Sunday, December 18, 2005

Panic Attack

I had a small panic attack in bed Thursday night, surely brought on by the recent stresses of five children in the house, including two teenage girls, not to mention the fact that I thought I was about to die. I have been trying not to take any Zanax to get to sleep and I often succeed in dropping off all by myself, tired as I am these days. I am taking Celebrex daily for my hip/back problem, which has not yet been officially diagnosed. The Celebrex works, though, and I’m glad for it.
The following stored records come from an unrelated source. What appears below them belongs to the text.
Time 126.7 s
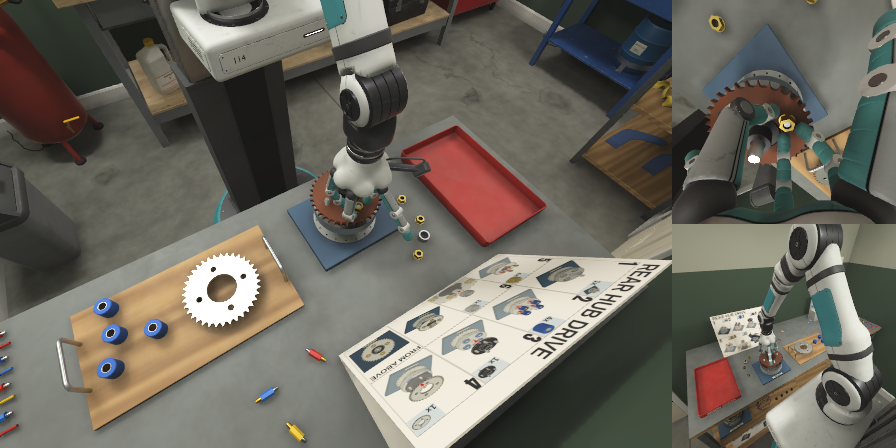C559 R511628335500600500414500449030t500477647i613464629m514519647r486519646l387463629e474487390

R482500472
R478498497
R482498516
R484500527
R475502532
Merck is once again in the news as a man died from a heart attack after a month on Vioxx and the proceedings of his widow’s lawsuit are splashed across the papers and heard on radio and tv reports almost daily. Some think that Celebrex and Bextra are similarly dangerous to the heart, though this seems to be disputed by the medical profession. My own doctor, Dr. Spiekerman, said I shouldn’t worry about being on it, especially for the short time I would be taking it – originally three weeks. I’m back on it, though, as three weeks apparently wasn’t enough time to heal whatever is causing my mystery pain. That’s a whole story in itself. I’ll save the details of the bad hip for another time.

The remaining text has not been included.